Un giro de este tipo en la historia podría haber sido genuinamente incendiario. Pero no fue ese el caso. Wade decide que el control del OASIS representa demasiado poder para él, así que lo comparte con 4 de sus amigos. Así que, al final, en lugar de una junta de accionistas y un malvado CEO, el simulador virtual queda en manos de un puñado de niños y adolescentes. La película cae en el mismo problema ya mencionado. Se plantea la pregunta ¿quién debe gobernar?, en lugar de cuestionar la estructura misma de la corporación que pretende criticar. Al final supone que hay un corporativismo malo y un corporativismo bueno, caracterizándose este último por el líder ideal, el líder correcto. Y así la crítica se torna vacía, inofensiva, cambiando el filósofo rey de platón por un jugador (gamer) rey de Spielberg, con la esperanza de que el poder jamás lo corromperá. Su mensaje de esperanza nos advierte sobre los peligros del poder de megacorporaciones como Google, Facebook, Amazon, Nike, Apple, pero nos tranquiliza al hacernos saber que en algún lado existe una persona idónea para timonear estas organizaciones con una sabiduría casi mesiánica.

¿Y no habla ello un poco del estado lastimero de la crítica de izquierda al capitalismo corporativo?
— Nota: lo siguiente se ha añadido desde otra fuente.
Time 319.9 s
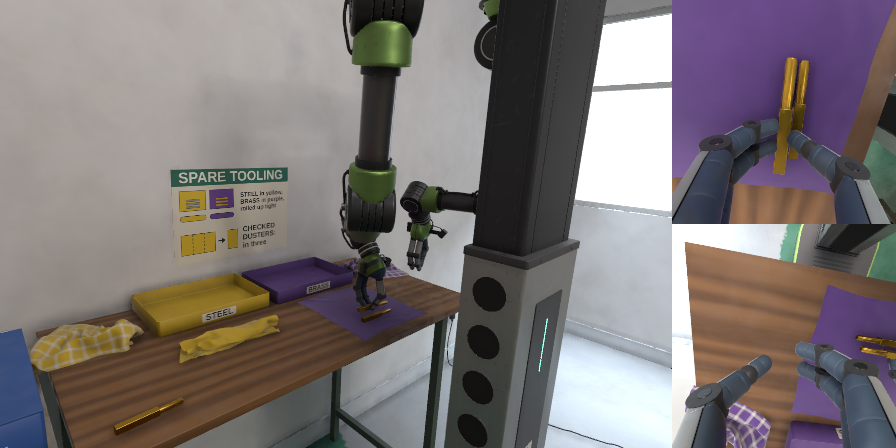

Cuando no recurre a la desastrosa fórmula del control estatal de la economía, opta por comulgar con el sistema que crítica, promoviendo la idea revolucionaria de que los medios de producción deberían ser controlados por los buenos líderes en lugar de los malos. No considera la posibilidad de alterar la manera en que se estructuran esos medios de producción, dando la propiedad de estos a sus trabajadores o a sus usuarios, de manera que propiedad y administración puedan separarse, estando la primera en manos de decenas, cientos e incluso miles de personas, y la segunda en manos de individuos al servicio de esos dueños, con menor capacidad de abusar de su posición, removibles al instante y movidos por la obligación, no de aumentar sus propios réditos, sino de asegurar el bienestar de usuarios y trabajadores.